The stark reality is quite different. It is you and me who are going to pay for it – unless we irrationally continue to drive the growing deficit into new stratospheres, in which case Trump as president would come in handy since he could use his experience to bankrupt the country and leave investors and debtors hanging…

The rise of Bernie Sanders and Donald Trump’s popularity is rooted in the same truth: A large part of the population feels that the system is rigged against them and unfortunately, they are right.

Let’s take a look at our current tax system and who is actually paying the bill: 40 percent of American households pay no federal income taxes — but they may pay local and state taxes, sales taxes and payroll taxes (to support Medicare and Social Security).

Back in 1935, the share of the total federal income tax revenue between corporations and individuals used to be 50-50. Since then, the corporate portion fell to 23 percent in 2005 and is estimated to be 19 percent in 2015, mostly due to lower corporate taxes but more disturbingly because U.S. corporations started sheltering large parts of their income and cash holdings abroad. (However, keep in mind that with each payroll deduction from a wage, every company writes a check in the equal amount that goes to support Medicare and Social Security.)

Two decades ago, the tax rate for the 400 highest earning U.S. taxpayers used to be 27 percent. In 2012 — when Obama got re-elected — it has fallen to 17 percent. It is the hard-working middle class that is paying the majority of the federal taxes, because the lower-wage earners don’t contribute and because companies and billionaires found clever ways to minimize their tax load.

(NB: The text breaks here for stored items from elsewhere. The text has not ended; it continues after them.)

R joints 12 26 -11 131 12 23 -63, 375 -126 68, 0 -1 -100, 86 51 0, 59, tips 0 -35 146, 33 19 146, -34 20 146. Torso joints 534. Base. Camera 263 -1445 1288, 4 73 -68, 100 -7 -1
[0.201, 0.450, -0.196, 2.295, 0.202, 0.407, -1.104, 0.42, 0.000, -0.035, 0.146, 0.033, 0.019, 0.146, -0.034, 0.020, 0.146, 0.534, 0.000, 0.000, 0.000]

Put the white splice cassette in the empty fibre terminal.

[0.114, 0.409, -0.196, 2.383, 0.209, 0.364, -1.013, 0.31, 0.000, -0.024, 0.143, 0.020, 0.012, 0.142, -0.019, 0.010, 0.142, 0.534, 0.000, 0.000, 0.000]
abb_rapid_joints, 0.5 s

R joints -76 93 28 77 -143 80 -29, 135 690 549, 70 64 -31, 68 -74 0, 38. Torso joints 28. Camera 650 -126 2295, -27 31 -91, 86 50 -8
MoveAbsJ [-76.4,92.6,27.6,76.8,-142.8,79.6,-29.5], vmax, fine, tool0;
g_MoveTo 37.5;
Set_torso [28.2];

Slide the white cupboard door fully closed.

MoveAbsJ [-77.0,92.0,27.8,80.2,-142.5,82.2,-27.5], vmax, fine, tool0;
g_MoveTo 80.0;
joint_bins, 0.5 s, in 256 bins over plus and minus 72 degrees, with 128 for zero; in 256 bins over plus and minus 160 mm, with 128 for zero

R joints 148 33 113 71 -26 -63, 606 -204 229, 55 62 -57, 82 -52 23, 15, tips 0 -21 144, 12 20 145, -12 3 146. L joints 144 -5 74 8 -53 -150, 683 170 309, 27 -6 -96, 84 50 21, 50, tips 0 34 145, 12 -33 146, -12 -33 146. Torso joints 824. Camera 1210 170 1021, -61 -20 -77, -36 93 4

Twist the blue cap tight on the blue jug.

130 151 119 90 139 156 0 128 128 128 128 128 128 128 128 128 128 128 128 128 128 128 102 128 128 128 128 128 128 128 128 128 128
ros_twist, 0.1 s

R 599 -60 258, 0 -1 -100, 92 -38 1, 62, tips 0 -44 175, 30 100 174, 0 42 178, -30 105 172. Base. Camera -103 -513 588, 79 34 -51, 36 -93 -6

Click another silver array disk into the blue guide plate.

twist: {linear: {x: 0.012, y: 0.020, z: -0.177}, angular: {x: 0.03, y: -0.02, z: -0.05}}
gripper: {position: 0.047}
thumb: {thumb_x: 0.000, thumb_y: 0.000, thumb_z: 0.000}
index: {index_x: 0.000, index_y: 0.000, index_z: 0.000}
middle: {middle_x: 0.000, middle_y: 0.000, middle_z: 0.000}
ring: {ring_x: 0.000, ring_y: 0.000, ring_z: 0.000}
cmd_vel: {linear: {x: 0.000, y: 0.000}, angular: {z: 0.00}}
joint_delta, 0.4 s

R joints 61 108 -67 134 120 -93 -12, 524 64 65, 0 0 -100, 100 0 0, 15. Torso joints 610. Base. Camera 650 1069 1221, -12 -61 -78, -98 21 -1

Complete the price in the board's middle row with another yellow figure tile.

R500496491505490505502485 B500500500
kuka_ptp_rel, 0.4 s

So what is the solution? How about some of the following:

  • A simple wealth tax — a very small percentage charged against the total assets (successfully implemented in other countries).
  • Make foreigners who are using the U.S. as a tax haven pay taxes on their U.S.-based assets and income.
  • Make U.S. and foreign-based companies pay a tax on their U.S.-generated revenue and their U.S. holdings.

lastcallTo be clear, as an entrepreneur who puts his own money at risk, I’m very much a capitalist. But considering that the economy has doubled in the past three decades while wages have stagnated and the minimum wage is still at 1968 levels, it has become evident that the creation of wealth has very much benefited the top few, while at the same their share of the tax burden has decreased. A sustainable democratic free market system has to be fair and benefit all contributors, not just a few. We have to find a balance so that the tide can lift all boats.